= Moshiur Rahman Jewel =

Lieutenant Colonel of the Bangladesh Army

Moshiur Rahman Jewel is a lieutenant colonel of the Bangladesh Army and former chief of intelligence of the Rapid Action Battalion, described by human rights activists as a "death squad". He is the former commander of Rapid Action Battalion-7, based in Chittagong.

==Career==
In October 2021, Jewel was appointed director of the intelligence wing of Rapid Action Battalion, replacing Lieutenant Colonel Khairul Islam.
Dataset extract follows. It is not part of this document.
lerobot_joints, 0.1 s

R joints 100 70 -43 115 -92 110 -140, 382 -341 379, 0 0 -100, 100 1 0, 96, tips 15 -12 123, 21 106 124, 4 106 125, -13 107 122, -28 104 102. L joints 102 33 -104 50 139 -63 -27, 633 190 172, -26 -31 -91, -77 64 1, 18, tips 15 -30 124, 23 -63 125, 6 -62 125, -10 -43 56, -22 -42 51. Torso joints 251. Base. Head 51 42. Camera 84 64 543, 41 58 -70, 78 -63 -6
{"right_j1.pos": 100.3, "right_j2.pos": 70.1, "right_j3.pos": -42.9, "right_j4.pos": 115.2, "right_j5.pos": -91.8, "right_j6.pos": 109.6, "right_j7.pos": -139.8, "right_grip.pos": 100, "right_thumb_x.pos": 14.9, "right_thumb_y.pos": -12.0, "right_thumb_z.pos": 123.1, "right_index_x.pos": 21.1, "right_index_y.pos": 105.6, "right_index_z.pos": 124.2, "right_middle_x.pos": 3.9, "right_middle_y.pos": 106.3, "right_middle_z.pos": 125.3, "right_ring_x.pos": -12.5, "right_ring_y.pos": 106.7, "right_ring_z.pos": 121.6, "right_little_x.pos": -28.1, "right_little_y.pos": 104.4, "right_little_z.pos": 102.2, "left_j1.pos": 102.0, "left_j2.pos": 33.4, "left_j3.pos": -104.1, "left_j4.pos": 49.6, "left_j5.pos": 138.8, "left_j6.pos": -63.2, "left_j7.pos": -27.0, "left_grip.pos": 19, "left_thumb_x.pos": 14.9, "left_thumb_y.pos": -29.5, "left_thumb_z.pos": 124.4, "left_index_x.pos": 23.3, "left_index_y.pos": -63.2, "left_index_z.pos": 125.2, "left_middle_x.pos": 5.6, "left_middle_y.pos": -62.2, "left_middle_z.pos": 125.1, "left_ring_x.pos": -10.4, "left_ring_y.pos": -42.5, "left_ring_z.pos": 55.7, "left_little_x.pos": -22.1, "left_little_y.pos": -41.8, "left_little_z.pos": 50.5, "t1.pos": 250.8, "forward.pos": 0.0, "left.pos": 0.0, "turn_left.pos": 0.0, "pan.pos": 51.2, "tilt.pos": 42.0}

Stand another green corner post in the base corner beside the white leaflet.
Lieutenant Colonel M. A. Yusuf, replaced Jewel as commander of Rapid Action Battalion-7. Under Jewel, Rapid Action Battalion released a video showing Bangladeshi students and youths who disappeared and joined Jama'atul Ansar Fil Hindal Sharqiya being trained by Kuki-Chin National Front in February 2023. He commented to the media, "By analysing the video, one clearly understands that those militants are highly capable in terms of firearms and physical training. It would have been a catastrophe if they managed to come to the plain lands and carried out attacks.".

Jewel confirmed the arrest of Mufti Harun Izhar of Hifazat-e Islam Bangladesh over protests against Prime Minister Narendra Modi's visit to Bangladesh in April 2021.

On 20 June 2023, Jewel was replaced by Lieutenant Colonel Saiful Islam Sumon as director of the intelligence wing of Rapid Action Battalion.

Jewel was removed from a planned deployment to the United Nations peacekeeping operations at the last moment, along with another former officer of the Rapid Action Battalion, in June 2024. This happened after Deutsche Welle ran a report questioning if army officers who served in the Rapid Action Battalion, who it described as a "death squad", should be allowed to serve in peacekeeping missions. In November 2020, a young man died under suspicious circumstances from blunt force trauma in the custody of Rapid Action Battalion-7, commanded by Jewel.